UKRI joins IBM and the U.S. Department of Energy who are co-leading the effort, with Google, Microsoft, Amazon and Hewlett Packard Enterprise, BP, as well as NASA, the National Science Foundation, Pittsburgh Supercomputing Center and six National Labs—Lawrence Livermore, Lawrence Berkeley, Argonne, Los Alamos, Oak Ridge and Sandia, and others. In addition, there are academic institutions, including MIT; Rensselaer Polytechnic Institute; the University of Texas, Austin; and the University of California, San Diego and more.

While UKRI is the first European supercomputing partner to join, there are three UK projects already using supercomputing capabilities through the Consortium. One, running on another Consortium supercomputer, is London-based machine-learning chemistry startup PostEra. Since 6 April, PostEra’s Moonshot Project has already identified around 21 molecular designs that effectively target a key protein associated with COVID-19. Another project is run by an AI startup Kuano, also based in London. This team’s aim is to gain insights from diseases similar to COVID-19 such as SARS to design a new drug that could defeat coronavirus.

Projects seeking access to UK facilities will be subject to peer review process to access project needs.  UKRI has a rolling urgent call for research proposals that address Covid-19 and proposals and the Consortium will cooperate with academics to use the appropriate facilities.

Further North in Daresbury, IBM researchers who are located at and working closely with the Hartree Centre, are collaborating with researchers at the University of Oxford where they are combining advanced molecular simulations with AI in a bid to discover new potential compounds that could be repurposed as candidate antiviral drugs for COVID-19.

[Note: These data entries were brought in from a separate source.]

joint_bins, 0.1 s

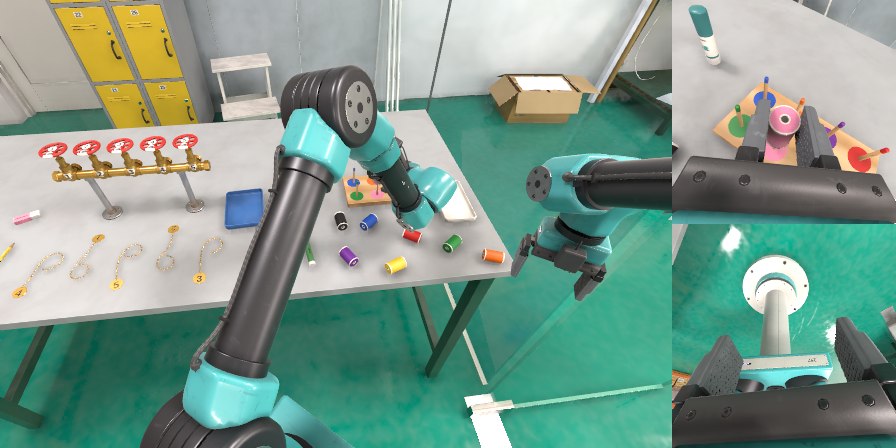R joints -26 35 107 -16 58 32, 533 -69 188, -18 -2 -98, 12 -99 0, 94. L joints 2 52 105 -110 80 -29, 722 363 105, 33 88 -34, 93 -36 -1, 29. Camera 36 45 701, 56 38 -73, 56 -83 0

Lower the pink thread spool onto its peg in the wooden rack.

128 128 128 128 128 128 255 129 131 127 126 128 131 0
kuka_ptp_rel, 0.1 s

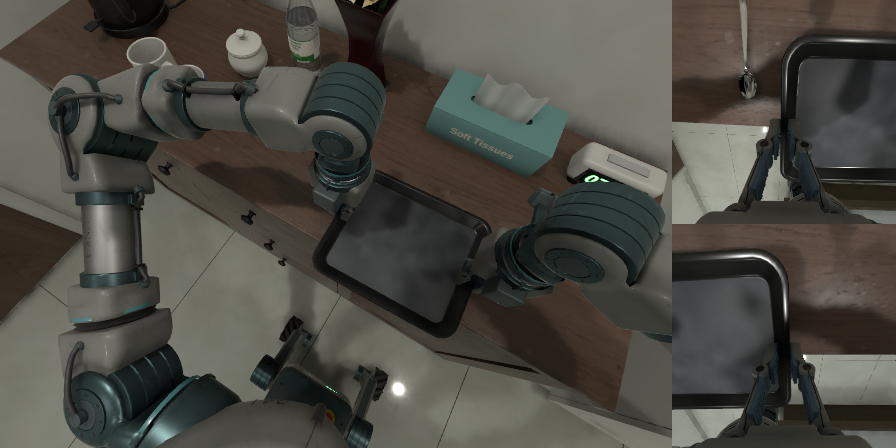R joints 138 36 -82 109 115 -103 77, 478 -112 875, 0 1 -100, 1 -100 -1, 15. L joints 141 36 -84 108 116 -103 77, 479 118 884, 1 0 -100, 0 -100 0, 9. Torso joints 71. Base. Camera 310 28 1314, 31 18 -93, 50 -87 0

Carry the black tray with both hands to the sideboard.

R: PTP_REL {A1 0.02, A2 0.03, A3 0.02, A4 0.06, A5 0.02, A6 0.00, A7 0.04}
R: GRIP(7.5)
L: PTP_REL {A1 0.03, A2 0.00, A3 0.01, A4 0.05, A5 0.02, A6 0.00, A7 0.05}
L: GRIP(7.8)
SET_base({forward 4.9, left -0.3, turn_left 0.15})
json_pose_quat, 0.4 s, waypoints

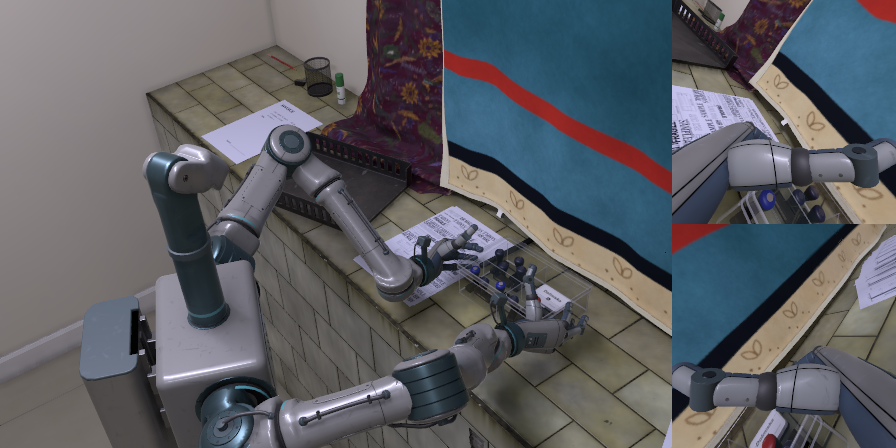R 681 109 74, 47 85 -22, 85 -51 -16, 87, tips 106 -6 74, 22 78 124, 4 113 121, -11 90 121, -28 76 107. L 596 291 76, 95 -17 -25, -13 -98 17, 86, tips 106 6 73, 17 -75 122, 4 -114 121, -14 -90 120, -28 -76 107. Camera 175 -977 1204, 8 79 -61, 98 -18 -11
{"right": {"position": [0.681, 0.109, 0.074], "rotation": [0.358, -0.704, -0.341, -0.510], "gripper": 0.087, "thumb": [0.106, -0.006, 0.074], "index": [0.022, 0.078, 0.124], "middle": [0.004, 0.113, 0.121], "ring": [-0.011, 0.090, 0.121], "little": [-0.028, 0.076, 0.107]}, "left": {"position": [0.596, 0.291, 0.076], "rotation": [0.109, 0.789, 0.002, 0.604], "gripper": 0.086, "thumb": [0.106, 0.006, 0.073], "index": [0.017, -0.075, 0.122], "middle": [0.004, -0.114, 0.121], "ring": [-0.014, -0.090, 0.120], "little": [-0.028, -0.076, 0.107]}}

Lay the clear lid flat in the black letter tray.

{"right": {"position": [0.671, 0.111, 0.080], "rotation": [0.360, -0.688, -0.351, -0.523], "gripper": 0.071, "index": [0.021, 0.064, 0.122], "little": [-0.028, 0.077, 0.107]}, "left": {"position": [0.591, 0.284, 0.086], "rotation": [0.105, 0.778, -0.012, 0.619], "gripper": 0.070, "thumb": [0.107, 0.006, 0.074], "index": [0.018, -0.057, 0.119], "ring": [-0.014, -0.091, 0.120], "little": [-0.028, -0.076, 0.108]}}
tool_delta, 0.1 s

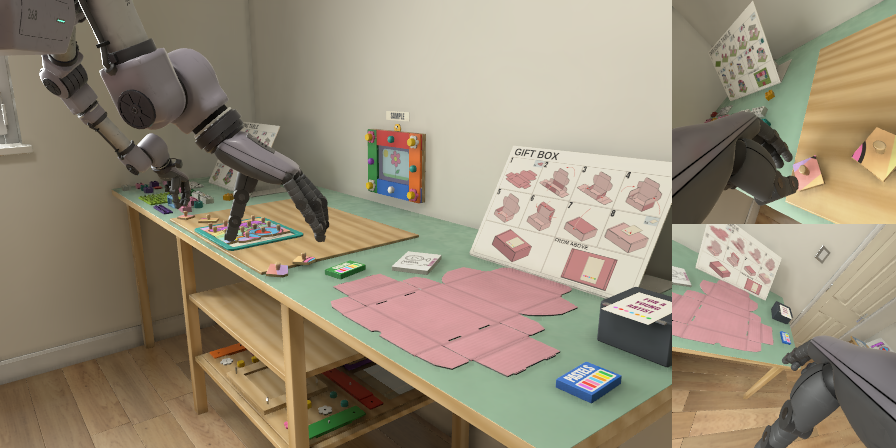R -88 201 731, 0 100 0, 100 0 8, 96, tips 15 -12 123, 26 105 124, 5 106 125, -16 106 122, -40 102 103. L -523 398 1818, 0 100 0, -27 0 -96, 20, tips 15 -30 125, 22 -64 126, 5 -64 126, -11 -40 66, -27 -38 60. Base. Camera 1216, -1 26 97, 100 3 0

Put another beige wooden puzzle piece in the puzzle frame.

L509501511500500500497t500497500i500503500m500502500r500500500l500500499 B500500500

UK research, including that supported by UKRI’s urgent COVID-19 R&D programme, will gain access to globally leading US resources including the US Department of Energy’s Summit Facility at Oakridge, and the NSF Frontera system, subject to project review.

UK Science Minister, Amanda Solloway said: “Tackling coronavirus requires a joint and strong international effort and the very best minds in science and technology sharing their research and knowledge. 

“By joining this consortium, our leading researchers will be able to access some of the most advanced computers in the world to speed up their research, gain access to new developments, and share the UK’s world-class computing technologies to find a solution to this virus”. 

UK Data Minister, John Whittingdale said: "The UK has a longstanding reputation for innovation so it is fantastic to see our researchers and scientists working with the world's fastest supercomputers to accelerate the treatment, research and understanding of the coronavirus. 

“We are determined to use the power of data and emerging technologies to improve people's lives and the UK will make a vital contribution to the consortium".

UK Research and Innovation Chief Executive, Professor Sir Mark Walport said: “The UK’s Digital Research Infrastructure is playing a vital role in the global coronavirus response, from the data science of disease propagation to simulation of antibody protein structures, and the social understanding of human response to the crisis.”

Beyond coronavirus, research and innovation using computational modelling, simulation and analytics continues at pace, across advanced engineering, environmental science, health science and more. Research and innovation taking place in the virtual realm is particularly resilient to the current challenges to the economy.

As with every sector, the digital transformation was revolutionising research productivity before the crisis, and will continue to do as we build the infrastructure to enable a science and technology powered recovery.